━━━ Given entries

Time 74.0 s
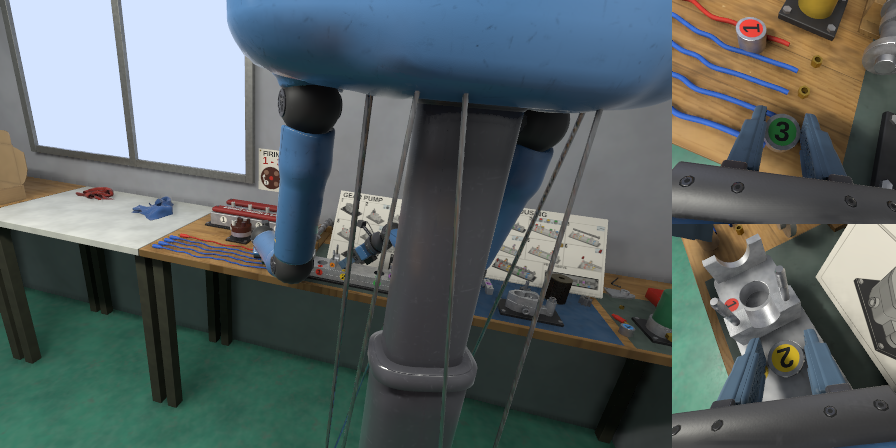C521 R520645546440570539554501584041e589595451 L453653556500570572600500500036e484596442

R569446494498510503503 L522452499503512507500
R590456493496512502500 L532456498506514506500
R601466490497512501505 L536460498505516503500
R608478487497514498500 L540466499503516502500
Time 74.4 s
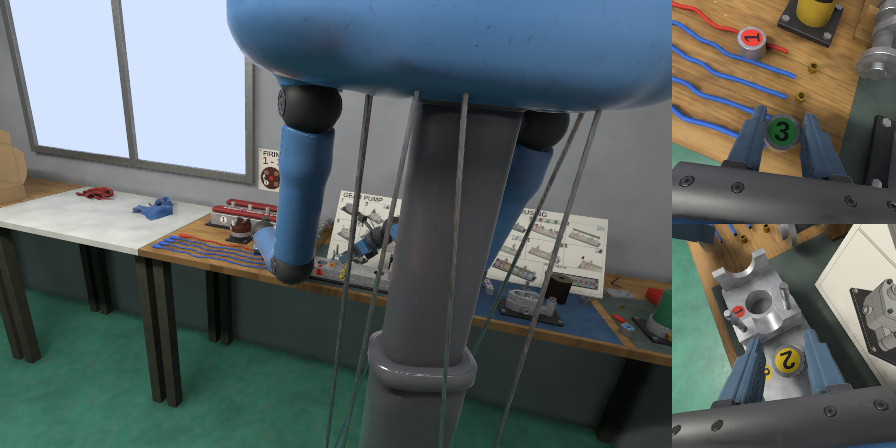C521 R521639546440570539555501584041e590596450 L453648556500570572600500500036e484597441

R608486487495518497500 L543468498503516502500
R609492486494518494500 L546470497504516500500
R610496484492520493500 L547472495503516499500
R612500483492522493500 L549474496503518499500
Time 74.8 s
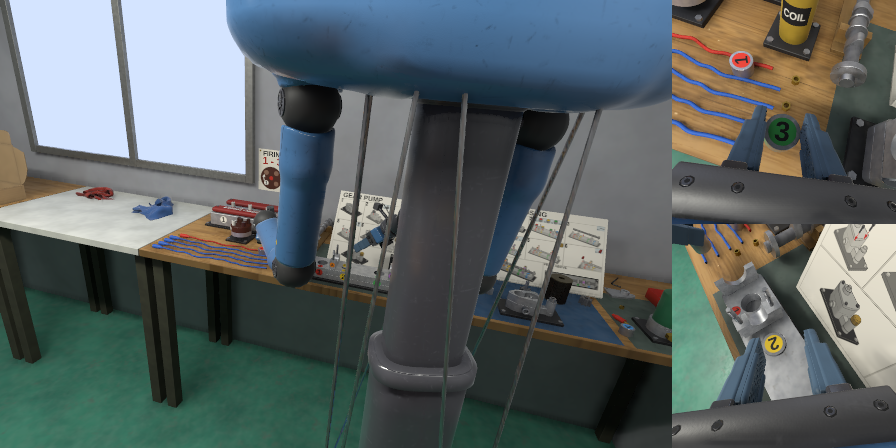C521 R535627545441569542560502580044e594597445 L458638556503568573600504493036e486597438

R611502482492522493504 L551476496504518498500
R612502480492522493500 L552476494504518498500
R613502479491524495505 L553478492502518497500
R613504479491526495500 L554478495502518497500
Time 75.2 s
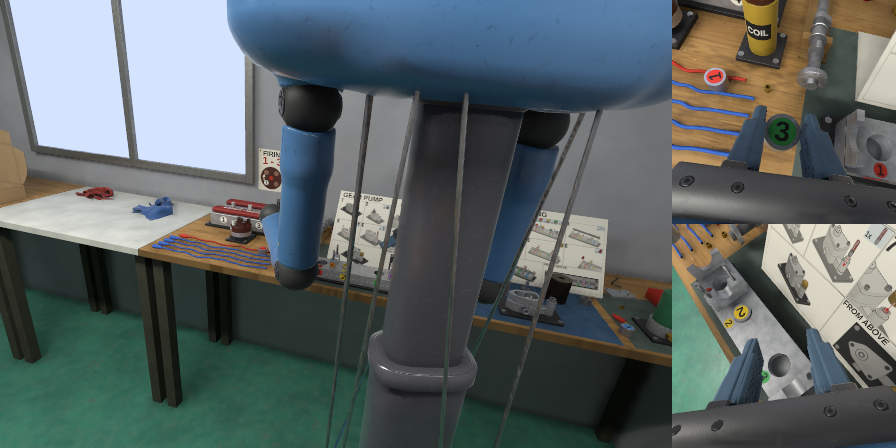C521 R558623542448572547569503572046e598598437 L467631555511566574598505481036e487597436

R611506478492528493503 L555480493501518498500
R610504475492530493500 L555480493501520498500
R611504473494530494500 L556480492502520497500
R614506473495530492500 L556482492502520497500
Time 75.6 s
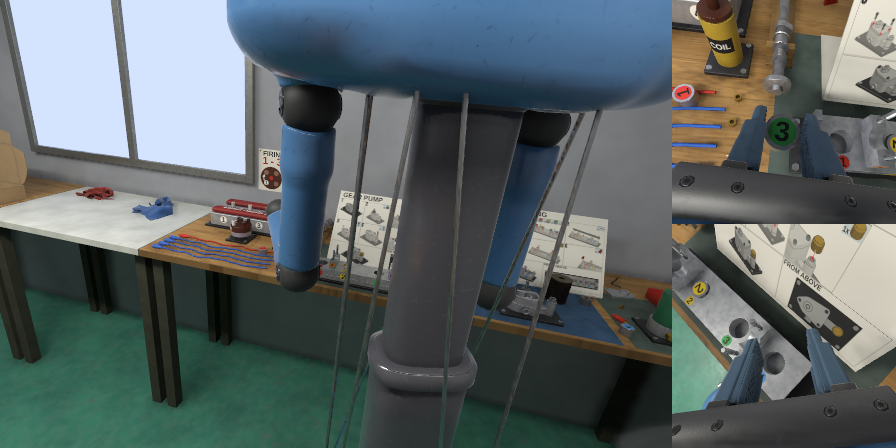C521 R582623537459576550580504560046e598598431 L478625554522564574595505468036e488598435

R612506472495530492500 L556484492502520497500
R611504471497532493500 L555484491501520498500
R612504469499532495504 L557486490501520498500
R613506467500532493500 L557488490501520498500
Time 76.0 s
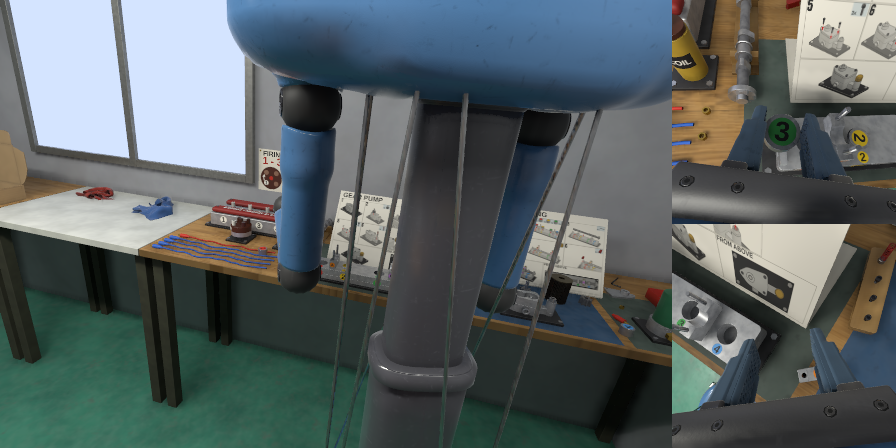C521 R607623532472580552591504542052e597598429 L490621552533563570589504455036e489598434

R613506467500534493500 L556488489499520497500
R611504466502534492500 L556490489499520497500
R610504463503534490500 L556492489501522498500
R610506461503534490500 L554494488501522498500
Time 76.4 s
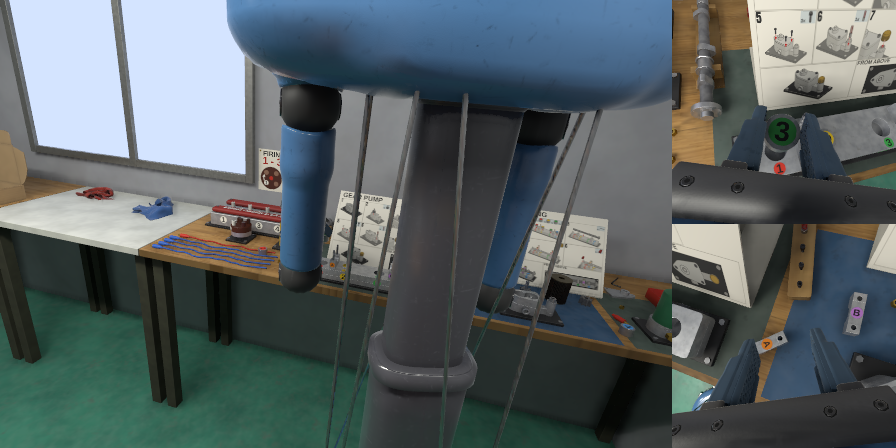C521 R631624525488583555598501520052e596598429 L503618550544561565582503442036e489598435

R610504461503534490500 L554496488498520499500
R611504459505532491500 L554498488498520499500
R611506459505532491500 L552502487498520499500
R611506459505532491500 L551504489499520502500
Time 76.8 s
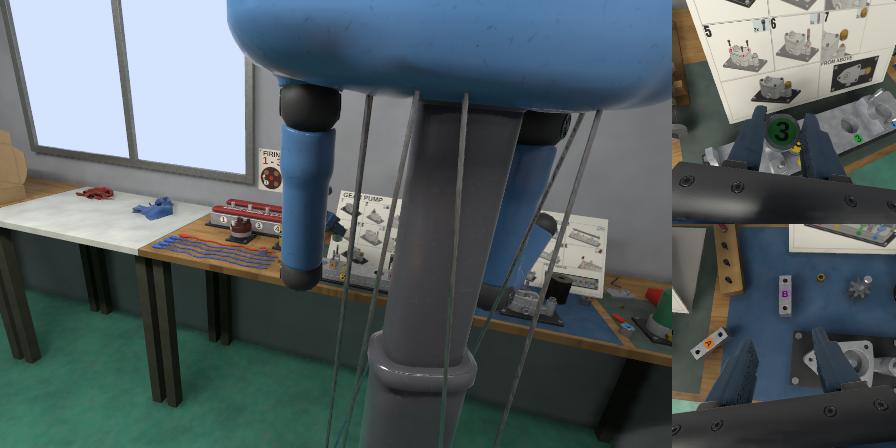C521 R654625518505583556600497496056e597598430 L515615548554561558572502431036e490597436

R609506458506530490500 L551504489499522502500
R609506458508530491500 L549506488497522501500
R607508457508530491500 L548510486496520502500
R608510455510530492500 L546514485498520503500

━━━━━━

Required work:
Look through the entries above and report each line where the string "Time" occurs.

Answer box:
Time 74.0 s
Time 74.4 s
Time 74.8 s
Time 75.2 s
Time 75.6 s
Time 76.0 s
Time 76.4 s
Time 76.8 s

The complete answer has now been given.